Click here to Register a free account now! or read our Welcome Guide to learn how to use this site.

Photo

ZeroAccess.c Infection on WinXP SP3 with MSSecEss


  • This topic is locked This topic is locked
23 replies to this topic

#1 ETG-FLA

ETG-FLA

  • Members
  • 11 posts
  • OFFLINE
  •  
  • Local time:06:02 AM

Posted 29 February 2012 - 02:28 PM

Hello BleepingComputer, one of my systems has snagged variants of ZeroAccess.c, Sirefef.AC, and Cleaman.G in various areas. I have run the normal processes of TDSS Killer, Combofix, MWB, and even slaved the drive in another system for a full scan by MS Sec Essentials but the issues persist. MSSec picked up the following:
Sirefef.AC in \WINDOWS\system32\logmein.dll and Cleaman.G in:
\Documents and Settings\NetworkService\Application Data\Sun\Java\Deployment\cache\6.0\54\5249dcf6-5cfa10c5
\Documents and Settings\NetworkService\Application Data\Sun\Java\Deployment\cache\6.0\54\5249dcf6-6267edb0

Combofix was finally able to delete the locked $NTUninstallXXXX$ directory after the MSSec scan but TDSS picked up 4 infected files on one of the recent scans. I have subsequently upgraded JAVA to the latest release as a remediation attempt.

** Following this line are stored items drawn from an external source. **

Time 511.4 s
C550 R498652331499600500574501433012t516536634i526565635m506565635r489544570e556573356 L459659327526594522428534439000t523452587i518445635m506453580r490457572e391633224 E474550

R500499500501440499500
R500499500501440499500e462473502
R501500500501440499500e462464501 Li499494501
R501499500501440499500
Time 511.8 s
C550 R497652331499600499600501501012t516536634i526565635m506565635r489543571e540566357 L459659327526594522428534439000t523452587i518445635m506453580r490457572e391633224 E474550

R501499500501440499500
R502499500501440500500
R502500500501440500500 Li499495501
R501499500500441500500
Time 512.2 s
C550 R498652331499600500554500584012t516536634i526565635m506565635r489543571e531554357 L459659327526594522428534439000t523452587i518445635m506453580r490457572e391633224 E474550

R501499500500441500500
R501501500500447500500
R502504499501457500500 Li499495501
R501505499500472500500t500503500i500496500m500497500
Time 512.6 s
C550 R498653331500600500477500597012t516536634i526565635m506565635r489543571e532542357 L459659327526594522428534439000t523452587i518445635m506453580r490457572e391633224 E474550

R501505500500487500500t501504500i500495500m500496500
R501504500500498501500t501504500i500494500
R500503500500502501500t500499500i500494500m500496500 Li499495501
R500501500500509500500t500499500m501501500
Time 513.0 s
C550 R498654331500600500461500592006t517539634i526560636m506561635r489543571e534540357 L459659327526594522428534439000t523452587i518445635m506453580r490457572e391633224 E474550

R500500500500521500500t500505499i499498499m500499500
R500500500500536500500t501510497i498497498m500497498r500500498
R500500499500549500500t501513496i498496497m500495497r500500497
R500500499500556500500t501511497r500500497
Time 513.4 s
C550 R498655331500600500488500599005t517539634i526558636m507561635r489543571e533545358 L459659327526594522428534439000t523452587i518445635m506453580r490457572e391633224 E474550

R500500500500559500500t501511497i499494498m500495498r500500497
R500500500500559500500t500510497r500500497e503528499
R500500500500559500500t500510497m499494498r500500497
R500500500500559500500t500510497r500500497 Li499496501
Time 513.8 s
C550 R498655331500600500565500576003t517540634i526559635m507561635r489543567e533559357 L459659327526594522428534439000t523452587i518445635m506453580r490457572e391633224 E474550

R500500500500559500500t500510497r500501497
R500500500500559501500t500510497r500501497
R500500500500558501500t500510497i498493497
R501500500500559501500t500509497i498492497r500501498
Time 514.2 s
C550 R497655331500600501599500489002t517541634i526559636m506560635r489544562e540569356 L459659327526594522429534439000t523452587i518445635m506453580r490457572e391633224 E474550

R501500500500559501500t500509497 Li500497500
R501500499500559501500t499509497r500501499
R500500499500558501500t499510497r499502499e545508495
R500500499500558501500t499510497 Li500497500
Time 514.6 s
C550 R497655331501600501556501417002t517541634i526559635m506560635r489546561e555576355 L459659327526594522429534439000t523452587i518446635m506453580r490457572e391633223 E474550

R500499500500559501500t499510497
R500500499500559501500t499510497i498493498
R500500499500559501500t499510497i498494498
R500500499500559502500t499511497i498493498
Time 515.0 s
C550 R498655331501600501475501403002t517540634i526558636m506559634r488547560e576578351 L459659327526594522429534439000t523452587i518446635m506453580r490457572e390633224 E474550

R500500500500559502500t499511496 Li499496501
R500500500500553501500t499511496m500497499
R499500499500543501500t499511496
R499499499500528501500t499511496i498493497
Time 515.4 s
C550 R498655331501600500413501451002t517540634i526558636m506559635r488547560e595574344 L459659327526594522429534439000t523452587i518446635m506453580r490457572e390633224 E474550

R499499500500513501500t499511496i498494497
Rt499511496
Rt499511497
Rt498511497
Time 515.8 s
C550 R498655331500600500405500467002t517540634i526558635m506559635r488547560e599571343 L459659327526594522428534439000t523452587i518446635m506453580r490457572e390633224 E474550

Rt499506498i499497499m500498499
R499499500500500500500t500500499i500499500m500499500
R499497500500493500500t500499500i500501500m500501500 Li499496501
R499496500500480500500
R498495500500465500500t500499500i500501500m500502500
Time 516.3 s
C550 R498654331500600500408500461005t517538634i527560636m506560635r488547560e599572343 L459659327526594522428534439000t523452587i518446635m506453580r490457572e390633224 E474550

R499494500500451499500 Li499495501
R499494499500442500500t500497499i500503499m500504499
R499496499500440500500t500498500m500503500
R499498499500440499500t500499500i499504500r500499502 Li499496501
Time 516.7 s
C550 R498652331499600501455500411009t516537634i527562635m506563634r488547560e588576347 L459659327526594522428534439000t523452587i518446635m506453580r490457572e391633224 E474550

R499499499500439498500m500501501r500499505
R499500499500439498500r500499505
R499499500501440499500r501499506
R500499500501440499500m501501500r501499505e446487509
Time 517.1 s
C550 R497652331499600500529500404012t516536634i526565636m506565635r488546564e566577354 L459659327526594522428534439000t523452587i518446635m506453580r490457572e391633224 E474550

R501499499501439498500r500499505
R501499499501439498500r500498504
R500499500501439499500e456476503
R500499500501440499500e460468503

I have attached all relevant logs including that last TDSS log that detected something (no detections now) and the various CF logs.

I can get into the system now but I do not have any networking and I believe that there might be other parts still lingering.

Thank you in advance for your help.

Attached Files



BC AdBot (Login to Remove)

 


#2 m0le

m0le

    Can U Dig It?


  • Malware Response Team
  • 34,527 posts
  • OFFLINE
  •  
  • Gender:Male
  • Location:London, UK
  • Local time:11:02 AM

Posted 03 March 2012 - 09:42 PM

Hi,

Welcome to Bleeping Computer. My name is m0le and I will be helping you with your log.
  • Please subscribe to this topic, if you haven't already. Click the Watch This Topic button at the top on the right.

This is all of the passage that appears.